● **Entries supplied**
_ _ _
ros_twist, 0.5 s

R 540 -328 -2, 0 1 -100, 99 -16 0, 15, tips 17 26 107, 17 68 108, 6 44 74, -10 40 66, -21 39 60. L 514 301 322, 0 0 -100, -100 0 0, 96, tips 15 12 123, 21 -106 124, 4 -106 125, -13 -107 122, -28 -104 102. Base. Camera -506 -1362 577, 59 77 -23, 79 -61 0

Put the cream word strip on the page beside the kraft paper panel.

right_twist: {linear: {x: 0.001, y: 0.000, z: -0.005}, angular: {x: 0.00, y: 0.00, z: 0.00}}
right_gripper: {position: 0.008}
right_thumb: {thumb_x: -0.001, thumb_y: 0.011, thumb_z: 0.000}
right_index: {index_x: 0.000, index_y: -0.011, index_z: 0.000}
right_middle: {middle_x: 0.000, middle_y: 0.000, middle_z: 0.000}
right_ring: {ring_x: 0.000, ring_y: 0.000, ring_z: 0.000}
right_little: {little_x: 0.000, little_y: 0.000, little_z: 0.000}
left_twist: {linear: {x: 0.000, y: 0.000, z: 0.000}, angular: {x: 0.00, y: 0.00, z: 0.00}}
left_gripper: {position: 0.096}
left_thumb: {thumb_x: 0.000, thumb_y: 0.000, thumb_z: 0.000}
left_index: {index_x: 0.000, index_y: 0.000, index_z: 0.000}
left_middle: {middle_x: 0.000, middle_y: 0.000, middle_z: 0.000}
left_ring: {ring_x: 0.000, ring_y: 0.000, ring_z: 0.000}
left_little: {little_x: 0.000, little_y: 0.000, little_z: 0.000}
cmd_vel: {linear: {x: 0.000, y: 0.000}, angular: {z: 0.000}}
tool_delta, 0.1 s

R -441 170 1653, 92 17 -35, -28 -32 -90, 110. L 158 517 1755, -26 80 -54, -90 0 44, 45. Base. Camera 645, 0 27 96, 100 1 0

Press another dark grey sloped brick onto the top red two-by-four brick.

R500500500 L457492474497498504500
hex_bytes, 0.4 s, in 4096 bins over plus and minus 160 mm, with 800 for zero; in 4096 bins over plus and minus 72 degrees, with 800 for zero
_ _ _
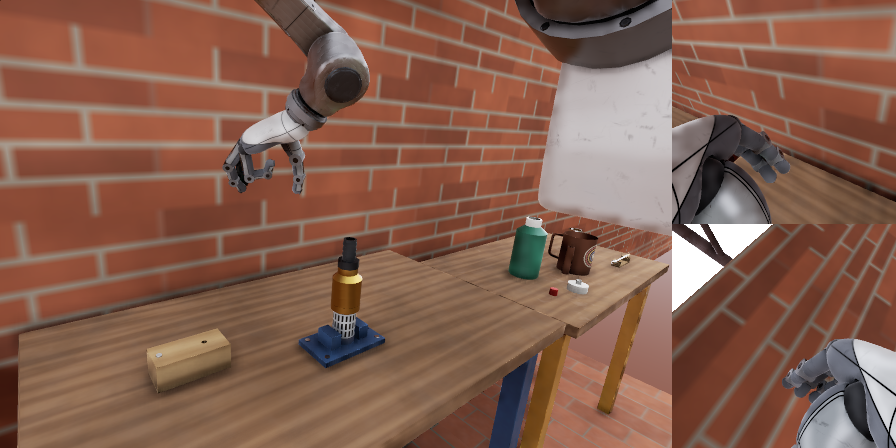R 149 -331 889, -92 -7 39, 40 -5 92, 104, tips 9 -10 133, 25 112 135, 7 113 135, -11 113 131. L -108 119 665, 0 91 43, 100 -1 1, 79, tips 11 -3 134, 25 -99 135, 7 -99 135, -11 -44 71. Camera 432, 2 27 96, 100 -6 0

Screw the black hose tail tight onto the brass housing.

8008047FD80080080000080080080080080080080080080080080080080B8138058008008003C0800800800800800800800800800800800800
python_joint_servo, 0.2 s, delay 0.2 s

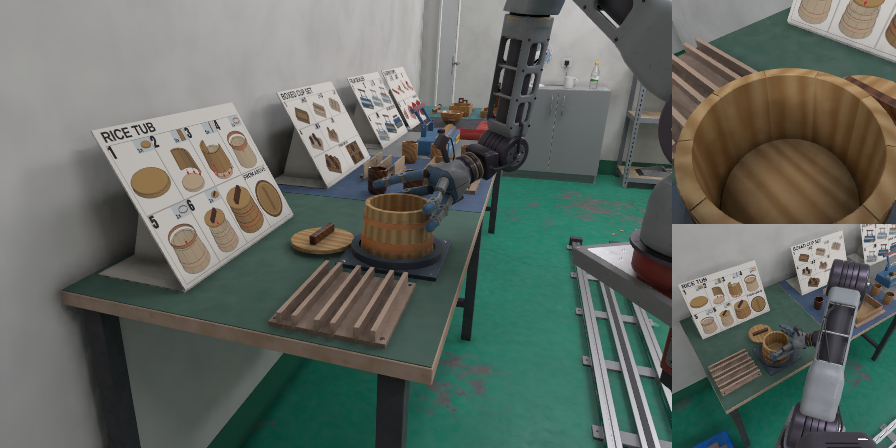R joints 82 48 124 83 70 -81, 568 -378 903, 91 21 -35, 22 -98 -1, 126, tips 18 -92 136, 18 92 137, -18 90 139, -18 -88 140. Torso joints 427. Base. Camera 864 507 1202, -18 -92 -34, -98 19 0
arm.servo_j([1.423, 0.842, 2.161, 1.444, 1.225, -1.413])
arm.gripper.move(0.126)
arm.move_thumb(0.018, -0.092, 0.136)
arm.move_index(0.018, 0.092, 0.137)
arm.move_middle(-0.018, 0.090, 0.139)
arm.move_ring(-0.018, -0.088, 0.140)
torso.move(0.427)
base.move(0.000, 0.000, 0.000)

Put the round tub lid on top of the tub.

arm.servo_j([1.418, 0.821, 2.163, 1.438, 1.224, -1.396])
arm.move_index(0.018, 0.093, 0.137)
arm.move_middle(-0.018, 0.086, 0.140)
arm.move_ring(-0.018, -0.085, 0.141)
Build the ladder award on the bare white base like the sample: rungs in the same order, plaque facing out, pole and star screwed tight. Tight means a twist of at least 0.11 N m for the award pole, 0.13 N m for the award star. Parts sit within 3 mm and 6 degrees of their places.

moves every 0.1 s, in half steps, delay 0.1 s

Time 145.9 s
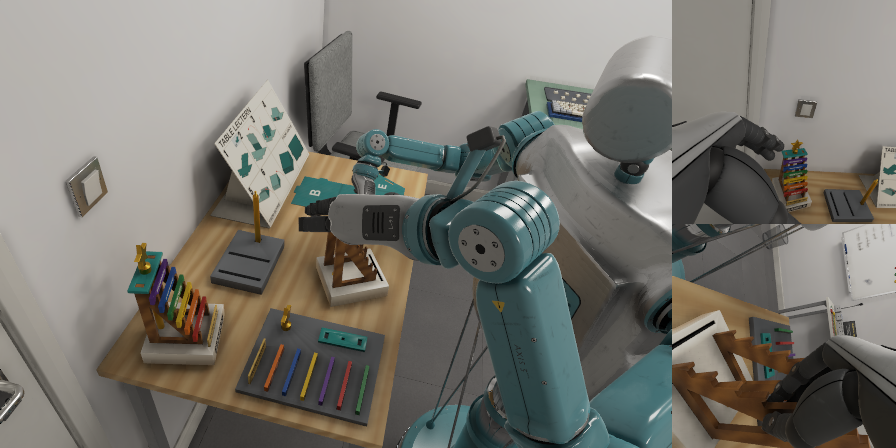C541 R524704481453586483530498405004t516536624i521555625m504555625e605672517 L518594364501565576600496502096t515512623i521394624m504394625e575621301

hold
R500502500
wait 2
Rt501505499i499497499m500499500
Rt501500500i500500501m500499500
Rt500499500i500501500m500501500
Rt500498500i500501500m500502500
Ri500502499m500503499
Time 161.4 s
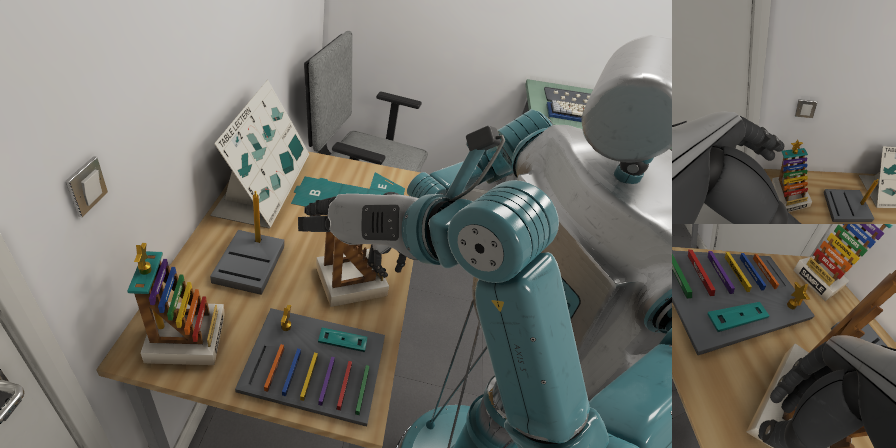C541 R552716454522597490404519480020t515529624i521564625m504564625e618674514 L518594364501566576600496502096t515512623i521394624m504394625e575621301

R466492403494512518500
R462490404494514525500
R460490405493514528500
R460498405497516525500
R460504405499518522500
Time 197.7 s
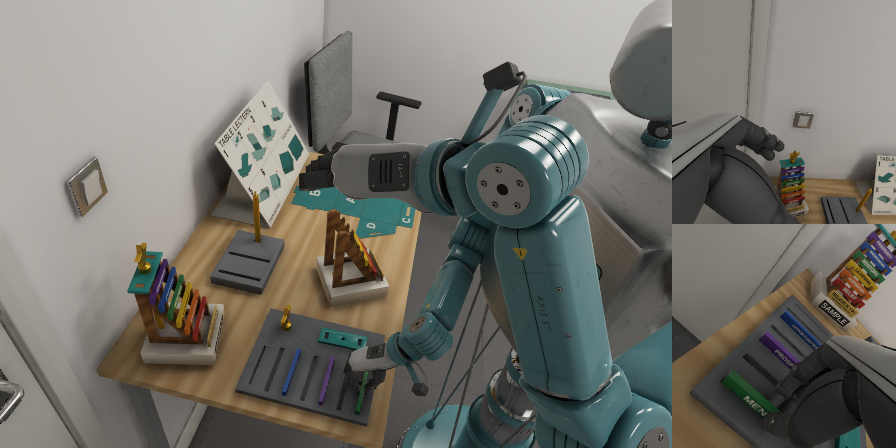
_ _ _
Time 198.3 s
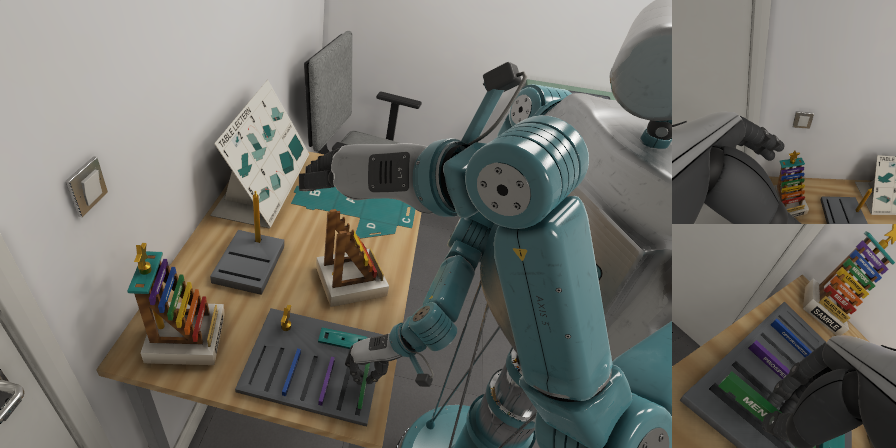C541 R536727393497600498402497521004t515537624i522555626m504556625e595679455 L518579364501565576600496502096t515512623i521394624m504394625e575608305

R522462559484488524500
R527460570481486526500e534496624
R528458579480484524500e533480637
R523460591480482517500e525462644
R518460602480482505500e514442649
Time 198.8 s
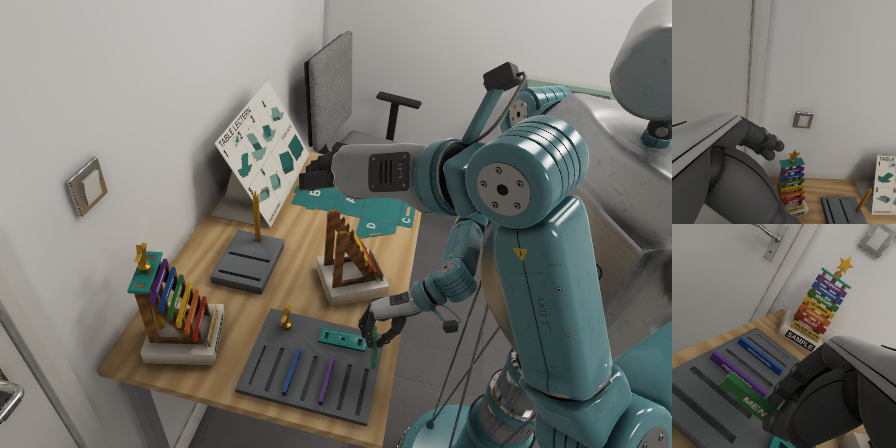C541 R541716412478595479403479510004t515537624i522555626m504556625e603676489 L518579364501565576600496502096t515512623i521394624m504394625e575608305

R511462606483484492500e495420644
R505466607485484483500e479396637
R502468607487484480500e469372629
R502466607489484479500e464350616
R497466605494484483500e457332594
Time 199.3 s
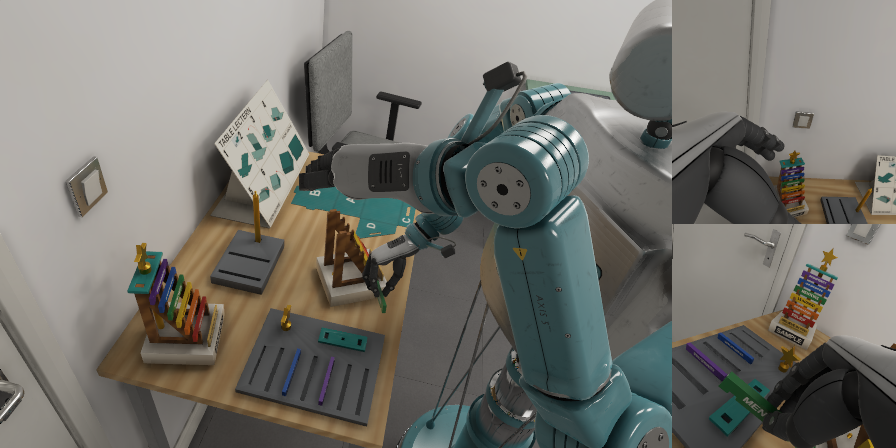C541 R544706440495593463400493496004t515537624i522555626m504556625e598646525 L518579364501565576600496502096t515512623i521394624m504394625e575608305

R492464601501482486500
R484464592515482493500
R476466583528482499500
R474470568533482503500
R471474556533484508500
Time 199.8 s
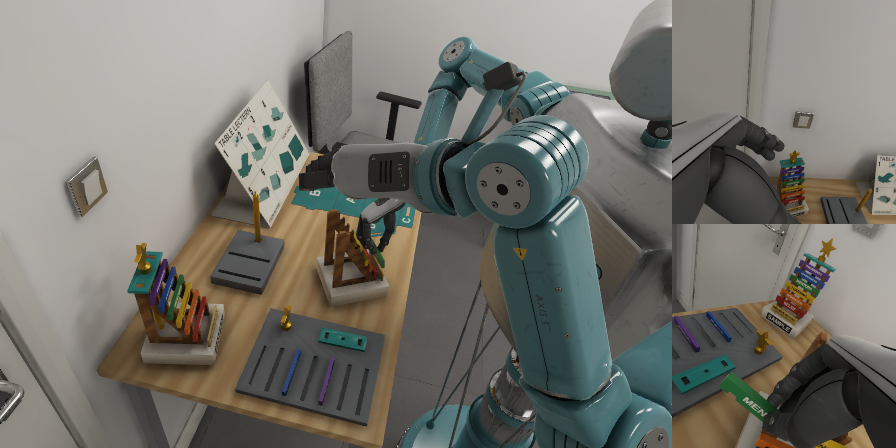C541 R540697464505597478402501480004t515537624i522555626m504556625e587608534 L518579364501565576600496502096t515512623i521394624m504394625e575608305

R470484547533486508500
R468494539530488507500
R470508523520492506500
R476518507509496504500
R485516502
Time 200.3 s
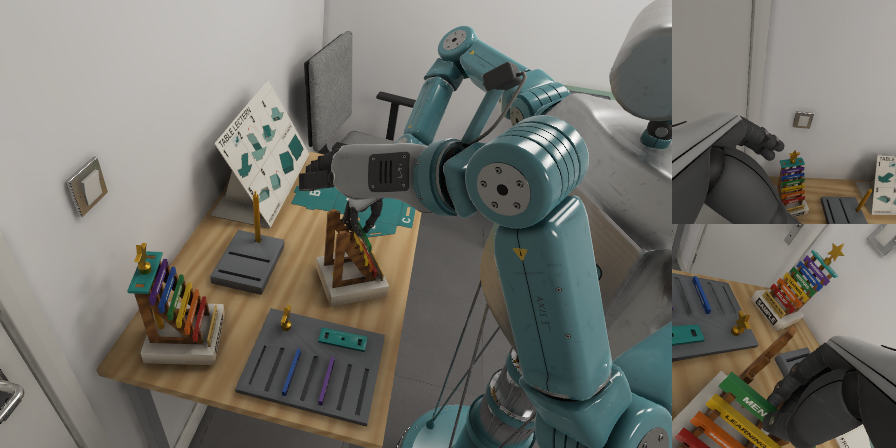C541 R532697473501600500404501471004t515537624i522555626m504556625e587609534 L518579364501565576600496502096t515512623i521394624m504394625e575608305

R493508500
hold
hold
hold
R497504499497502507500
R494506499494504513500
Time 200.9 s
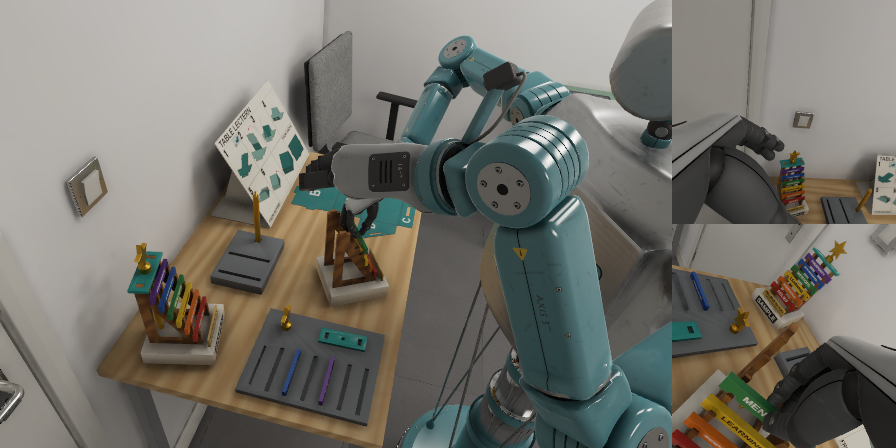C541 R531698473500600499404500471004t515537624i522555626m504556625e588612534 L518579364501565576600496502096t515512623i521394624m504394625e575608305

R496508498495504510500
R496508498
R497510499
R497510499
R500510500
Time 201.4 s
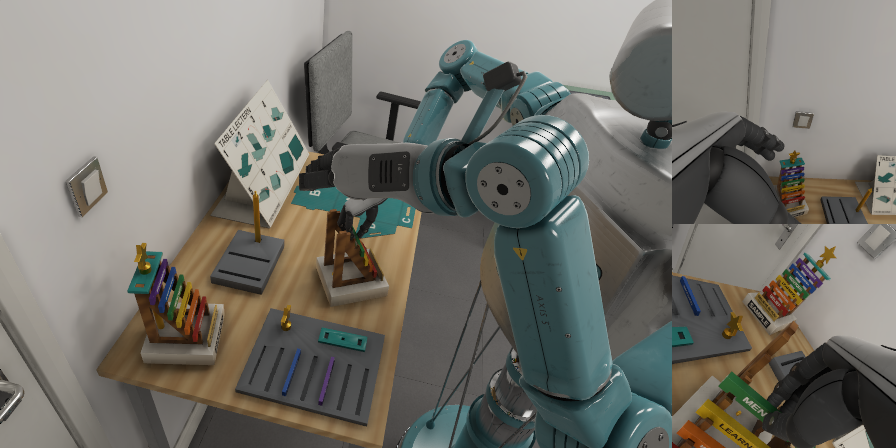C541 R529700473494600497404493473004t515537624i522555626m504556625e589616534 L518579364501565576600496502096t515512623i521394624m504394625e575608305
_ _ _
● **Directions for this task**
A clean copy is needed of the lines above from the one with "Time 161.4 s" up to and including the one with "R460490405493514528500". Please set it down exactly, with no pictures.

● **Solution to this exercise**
Time 161.4 s
C541 R552716454522597490404519480020t515529624i521564625m504564625e618674514 L518594364501566576600496502096t515512623i521394624m504394625e575621301

R466492403494512518500
R462490404494514525500
R460490405493514528500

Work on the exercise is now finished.